Ello es debido a la voluntad del autor de convertir al hombre en una abstracción, en «uno cualquiera». El protagoista de El proceso, Joseph K., apoderado de un Banco, es detenido una mañana, sin motivo alguno. Dos misteriosos personajes le notifican su detención en virtud de un proceso que se ha incoado contra él. A partir de ahora Joseph K. luchará hasta el último instante para defenderse, para saber de qué es acusado. Los dos misteriosos personajes son simples funcionarios que se limitan a cumplir su cometido, a saber, notificarle su detención. Ellos no saben de su caso ni siquiera de la Ley.
Es inútil que Joseph K. quiera conocer el delito o pecado de que se le acusa. Para Kafka el hombre mismo es pecado: «El estado en que nos encontramos — dice en Hochzeitzs- vorbereitungen auf denn Lande — es un estado pecador, independientemente del pecado». Es inútil intentar objetivar la culpa. Joseph K. se convierte en un héroe obstinado que no ceja en su empeño de esclarecer la culpa. Joseph K. es dejado en libertad tras advertirle que el proceso ha comenzado. Será citado en domingo para los interrogatorios a fin de no perturbarle en su trabajo.

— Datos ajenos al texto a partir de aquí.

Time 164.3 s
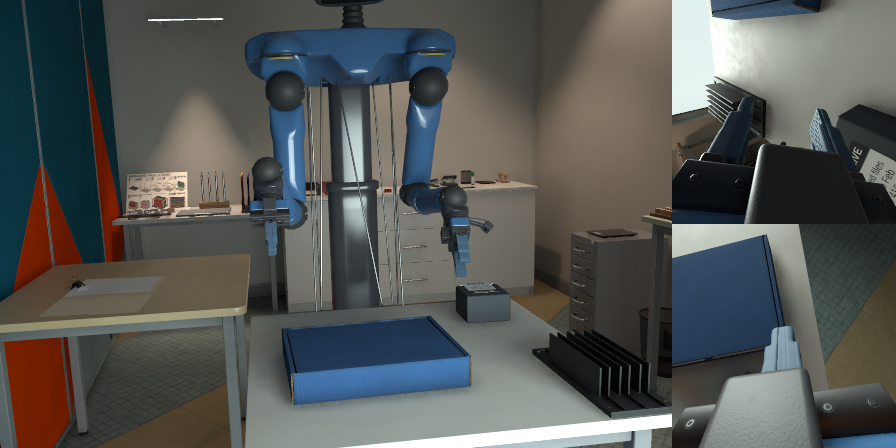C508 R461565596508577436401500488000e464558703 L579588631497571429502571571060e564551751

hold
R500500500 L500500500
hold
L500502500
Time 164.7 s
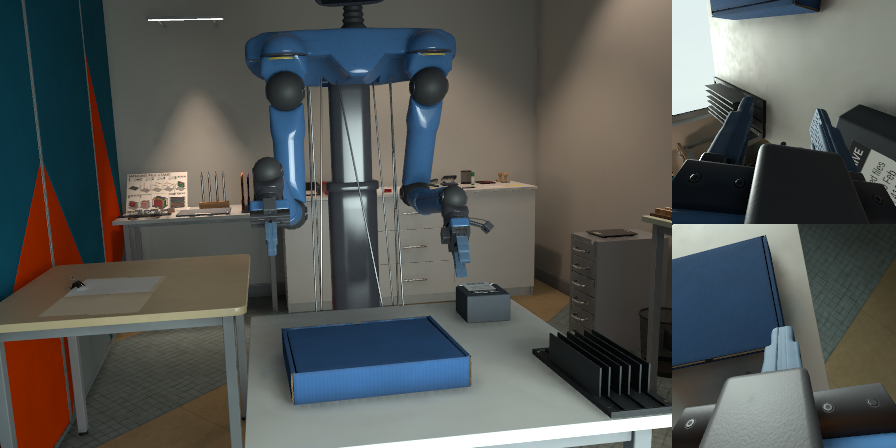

Joseph K., y más aún K., el protagonista de El castillo, representan simbólicamente el «acercamiento que dura toda la vida» («ein lebenslängliches Ankommen») que según G. Anders fue la vida de Kafka. Los obstáculos se revelan ya de buenas a primeras como completamente infranqueables («völlig undurchdringlich»), Joseph K. tendrá que subir y bajar muchas escaleras, llamar a muchas puertas, perderse en un laberinto de corredores. Las vías de acceso a la Verdad aparecen «extrañas» a Joseph K.: las sesiones del Juzgado de Instrucción se celebran en casa de un carpintero, los libros de la Ley son nada más y nada menos que novelas sádicas e indecentes, los Archivos Judiciales están instalados en el granero de una casa miserable; la atmósfera es allí irrespirable y en ella los empleados escriben incesantemente sobre sus pupitres.

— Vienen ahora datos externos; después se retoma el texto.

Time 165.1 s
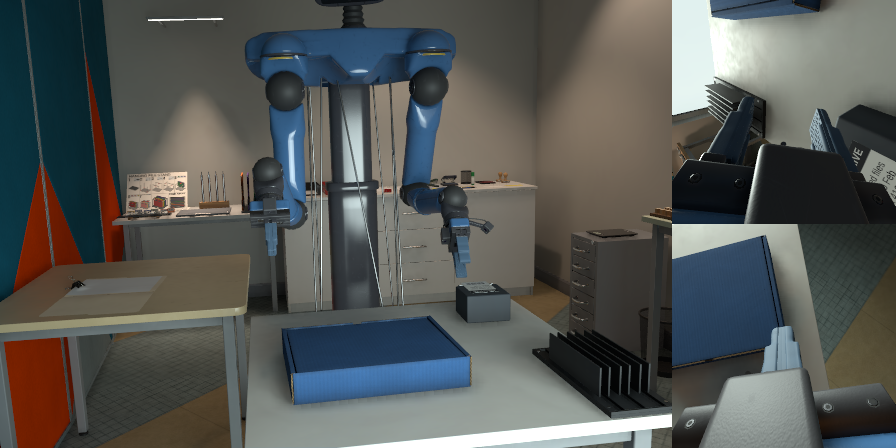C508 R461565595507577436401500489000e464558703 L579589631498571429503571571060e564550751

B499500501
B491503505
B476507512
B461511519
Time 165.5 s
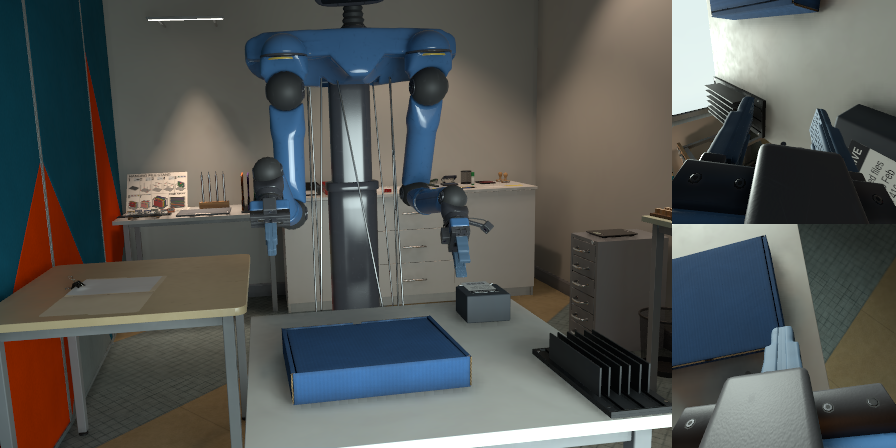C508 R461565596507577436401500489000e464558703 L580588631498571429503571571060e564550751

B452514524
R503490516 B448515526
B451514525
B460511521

Pero Joseph K. ya está comprometido, está en su situación antes de elucidarla y ésta le constriñe en una senda circular para partir al descubrimiento de la culpa. Joseph K., preocupado fundamentalmente por ver claro, por saber a qué atenerse, no toma a lo trágico lo que le sucede. Si tiene importancia para él es porque resume la manera como se procede con otros muchos. Joseph K. habla, actúa en su nombre. Joseph K. sabe que detrás de las manifestaciones de esta justicia que le procesa sin darle ninguna razón, se encuentra una gran organización cuyo sentido es hacer detener a los inocentes y abrirles un proceso sin motivo.
La Justicia, la Ley trasciende al hombre. Sólo le queda al hombre luchar por librarse de la Culpa, no desmayar. El tío de Joseph K. lleva a éste a su abogado, un viejo enfermo que recibe a sus clientes en la cama y cuya enfermera es atraída eróticamente por todos los procesados. Pero el amor lleva a un callejón sin salida, pues se reduce a pura vida animal, a la cosa más sucia («Schmutzigste») del mundo. Joseph K. aparece cada vez más obsesionado por el proceso. El abogado no consigue adelantar en el asunto.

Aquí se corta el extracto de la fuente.